Peter A Allard School of Law

Feminisms & Law 101


The Centre for Feminist Legal Studies invites you to join Feminisms & Law 101, which is an opportunity to hear from a number of Allard Law professors about how they bring diverse feminist lenses to their research across a range of subject areas – from the law of cities to corporate and commercial, criminal, employment, and Indigenous law + more!

To RSVP: please email cfls@allard.ubc.ca to receive the Zoom link.

The event will be held on Zoom.


Speakers

Natasha Affolder is a Professor and a former Associate Dean Research and International at the Allard School of Law, University of British Columbia. She is a leading scholar in transnational environmental law whose research explores some of the most challenging and complex issues of our time.


Efrat Arbel is Associate Professor at the University of British Columbia Peter A. Allard School of Law. She publishes and teaches in refugee law, prison law, constitutional law, and tort law. Her primary research examines how legal rights are negotiated and defined in liminal legal spaces like the border, the detention center, and the prison.


Patricia M. Barkaskas is Métis from Alberta. Her research focuses on the intersection of justice and law, including access to justice, clinical legal education, and decolonizing and Indigenizing law. She is particularly interested in examining the value of Indigenous pedagogies in experiential learning, clinical legal education, and skills-based legal training, and disrupting the normative violence of colonial legal education.


Professor Flynn’s teaching and research focuses on municipal law and governance, administrative law, property law, and experiential education. Her previous project, “The Landscape of Local in Toronto’s Governance Model,” looked at the overlapping geographies and governance of city space, including the formal and informal bodies that represent residents. The project, which resulted in several peer-reviewed paper and public reports, conceptualized how cities are understood in law and how they govern.
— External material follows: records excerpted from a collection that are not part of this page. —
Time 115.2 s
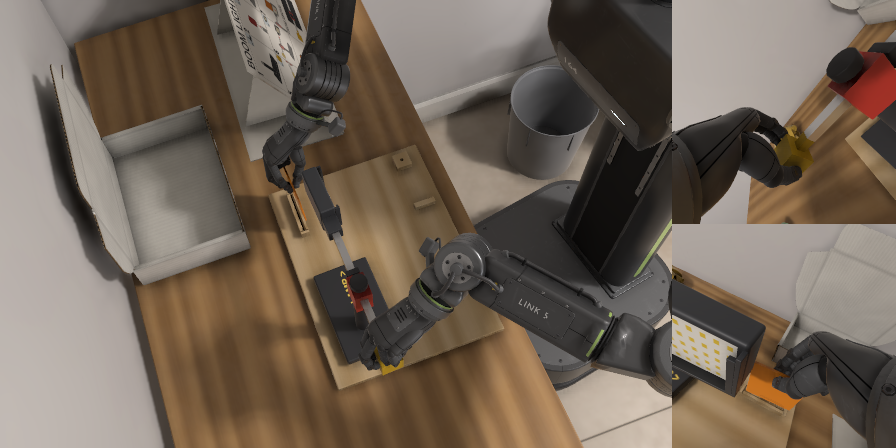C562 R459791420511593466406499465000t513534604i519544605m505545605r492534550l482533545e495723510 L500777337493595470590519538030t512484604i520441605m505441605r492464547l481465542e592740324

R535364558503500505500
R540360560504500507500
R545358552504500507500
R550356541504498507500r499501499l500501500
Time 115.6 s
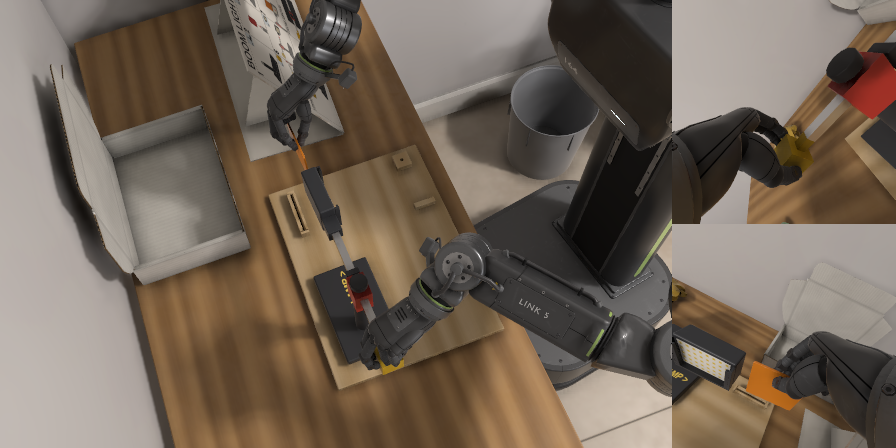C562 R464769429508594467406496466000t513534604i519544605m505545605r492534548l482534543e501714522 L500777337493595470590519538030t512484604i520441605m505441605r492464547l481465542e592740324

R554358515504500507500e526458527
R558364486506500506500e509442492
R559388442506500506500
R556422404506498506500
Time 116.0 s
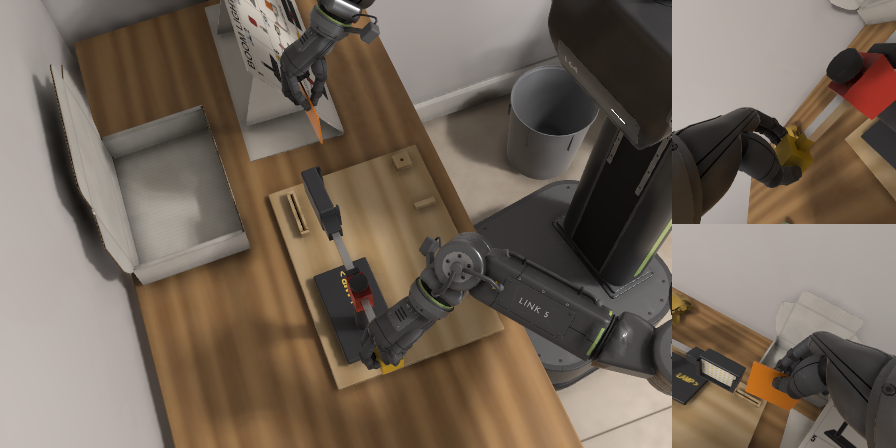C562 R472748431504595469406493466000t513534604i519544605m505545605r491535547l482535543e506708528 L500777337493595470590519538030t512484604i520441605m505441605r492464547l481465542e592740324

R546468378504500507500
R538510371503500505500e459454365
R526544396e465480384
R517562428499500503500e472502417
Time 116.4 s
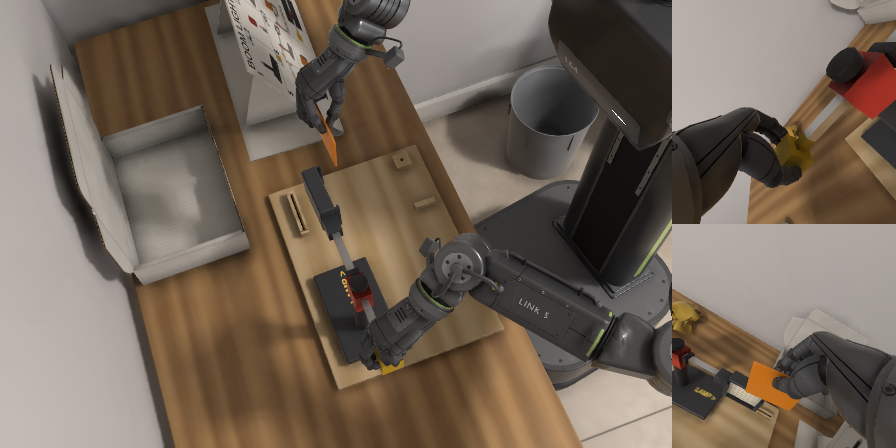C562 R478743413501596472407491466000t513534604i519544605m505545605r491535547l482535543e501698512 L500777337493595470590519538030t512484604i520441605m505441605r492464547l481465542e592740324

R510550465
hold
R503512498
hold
Professor Isabel Grant's main research interests lie in the areas of criminal law. She is particularly interested in the law and policy issues surrounding male intimate partner violence against women, sexual assault, homicide, and HIV non- disclosure. She is currently working on an SSHRC funded project on sexual assault across the lifespan and a project on the ways in which HIV nondisclosure prosecutions have shaped and distorted sexual assault law. She teaches in the areas of criminal law, homicide, sentencing and mental health law.


Bethany Hastie is an Assistant Professor at the Peter A Allard School of Law, University of British Columbia. Her research examines issues attending precarious labour in the intersecting spaces of labour and employment, migration, and human rights law, with a focus on migrant labour, domestic work, labour exploitation, gender and work, and employment discrimination. 


Professor Parkes joined the Allard School of Law in July 2016. She was a member of the Faculty of Law at the University of Manitoba from 2001 to 2016 where she served a term as Associate Dean (Research and Graduate Studies) from 2013-2106. She has also been a visiting researcher at the University of Woollongong and the University of Sydney. She was Editor-in-Chief of the Canadian Journal of Women and the Law from 2009-2013 and President of the Canadian Law & Society Association from 2007-2010.


Dr. Janis Sarra served as UBC Presidential Distinguished Professor from 2014 to 2019, an appointment by the President to recognize a faculty member that has made outstanding contributions as a scholar and academic leader. Prior to this appointment, Dr. Sarra served as Director of the Wall Institute for Advanced Studies at UBC. Dr. Sarra is Professor of Law at the Peter A. Allard School of Law and founding Director of the National Centre for Business Law.